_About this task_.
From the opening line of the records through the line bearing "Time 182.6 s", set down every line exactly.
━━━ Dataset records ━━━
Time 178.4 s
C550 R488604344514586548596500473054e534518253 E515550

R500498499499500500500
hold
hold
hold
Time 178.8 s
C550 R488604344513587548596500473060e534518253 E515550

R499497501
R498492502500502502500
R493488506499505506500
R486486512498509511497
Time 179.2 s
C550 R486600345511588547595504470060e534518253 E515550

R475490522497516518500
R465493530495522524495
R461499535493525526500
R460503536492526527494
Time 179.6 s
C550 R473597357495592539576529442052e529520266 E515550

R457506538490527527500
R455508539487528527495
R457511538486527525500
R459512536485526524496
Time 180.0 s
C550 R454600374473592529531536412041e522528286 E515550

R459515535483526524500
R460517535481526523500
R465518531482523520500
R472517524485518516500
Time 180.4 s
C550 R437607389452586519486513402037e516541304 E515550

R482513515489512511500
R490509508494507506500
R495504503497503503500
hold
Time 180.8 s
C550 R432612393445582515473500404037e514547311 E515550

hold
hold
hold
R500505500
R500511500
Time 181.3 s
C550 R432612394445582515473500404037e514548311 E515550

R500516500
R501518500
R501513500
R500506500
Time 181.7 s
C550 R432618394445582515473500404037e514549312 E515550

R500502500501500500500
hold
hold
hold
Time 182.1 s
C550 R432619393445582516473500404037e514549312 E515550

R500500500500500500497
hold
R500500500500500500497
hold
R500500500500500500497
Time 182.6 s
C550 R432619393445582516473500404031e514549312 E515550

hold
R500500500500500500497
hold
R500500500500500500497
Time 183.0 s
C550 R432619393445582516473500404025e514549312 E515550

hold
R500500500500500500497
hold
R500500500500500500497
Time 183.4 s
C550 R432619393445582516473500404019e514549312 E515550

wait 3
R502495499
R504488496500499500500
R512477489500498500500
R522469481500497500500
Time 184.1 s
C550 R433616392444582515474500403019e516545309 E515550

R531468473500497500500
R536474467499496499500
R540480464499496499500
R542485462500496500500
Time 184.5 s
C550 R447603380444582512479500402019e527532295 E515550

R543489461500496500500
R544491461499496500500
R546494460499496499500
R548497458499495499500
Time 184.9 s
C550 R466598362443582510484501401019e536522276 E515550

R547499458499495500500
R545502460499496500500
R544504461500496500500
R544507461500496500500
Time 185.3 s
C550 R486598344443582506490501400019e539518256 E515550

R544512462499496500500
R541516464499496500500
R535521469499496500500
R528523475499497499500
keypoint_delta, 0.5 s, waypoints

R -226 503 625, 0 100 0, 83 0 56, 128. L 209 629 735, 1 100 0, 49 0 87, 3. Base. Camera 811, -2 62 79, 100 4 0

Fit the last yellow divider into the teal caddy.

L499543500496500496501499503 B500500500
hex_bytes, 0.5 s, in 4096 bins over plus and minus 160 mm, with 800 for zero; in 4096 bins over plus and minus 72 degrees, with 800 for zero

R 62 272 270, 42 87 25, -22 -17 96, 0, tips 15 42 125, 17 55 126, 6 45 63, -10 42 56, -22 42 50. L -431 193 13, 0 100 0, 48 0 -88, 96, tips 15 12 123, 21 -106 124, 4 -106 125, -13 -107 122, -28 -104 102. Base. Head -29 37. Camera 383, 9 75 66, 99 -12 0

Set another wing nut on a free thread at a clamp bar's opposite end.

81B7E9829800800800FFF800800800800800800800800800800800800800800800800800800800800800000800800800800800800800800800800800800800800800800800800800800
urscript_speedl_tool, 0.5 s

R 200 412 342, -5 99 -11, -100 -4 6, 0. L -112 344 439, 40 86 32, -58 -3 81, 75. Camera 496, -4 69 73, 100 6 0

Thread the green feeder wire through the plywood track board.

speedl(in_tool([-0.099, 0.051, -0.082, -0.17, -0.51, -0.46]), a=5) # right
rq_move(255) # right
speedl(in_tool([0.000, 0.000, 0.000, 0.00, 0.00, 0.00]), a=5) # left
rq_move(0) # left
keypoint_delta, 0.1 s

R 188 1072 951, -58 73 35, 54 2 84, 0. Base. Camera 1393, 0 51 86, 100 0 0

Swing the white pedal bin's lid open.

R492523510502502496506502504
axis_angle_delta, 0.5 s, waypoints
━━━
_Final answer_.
Time 178.4 s
C550 R488604344514586548596500473054e534518253 E515550

R500498499499500500500
hold
hold
hold
Time 178.8 s
C550 R488604344513587548596500473060e534518253 E515550

R499497501
R498492502500502502500
R493488506499505506500
R486486512498509511497
Time 179.2 s
C550 R486600345511588547595504470060e534518253 E515550

R475490522497516518500
R465493530495522524495
R461499535493525526500
R460503536492526527494
Time 179.6 s
C550 R473597357495592539576529442052e529520266 E515550

R457506538490527527500
R455508539487528527495
R457511538486527525500
R459512536485526524496
Time 180.0 s
C550 R454600374473592529531536412041e522528286 E515550

R459515535483526524500
R460517535481526523500
R465518531482523520500
R472517524485518516500
Time 180.4 s
C550 R437607389452586519486513402037e516541304 E515550

R482513515489512511500
R490509508494507506500
R495504503497503503500
hold
Time 180.8 s
C550 R432612393445582515473500404037e514547311 E515550

hold
hold
hold
R500505500
R500511500
Time 181.3 s
C550 R432612394445582515473500404037e514548311 E515550

R500516500
R501518500
R501513500
R500506500
Time 181.7 s
C550 R432618394445582515473500404037e514549312 E515550

R500502500501500500500
hold
hold
hold
Time 182.1 s
C550 R432619393445582516473500404037e514549312 E515550

R500500500500500500497
hold
R500500500500500500497
hold
R500500500500500500497
Time 182.6 s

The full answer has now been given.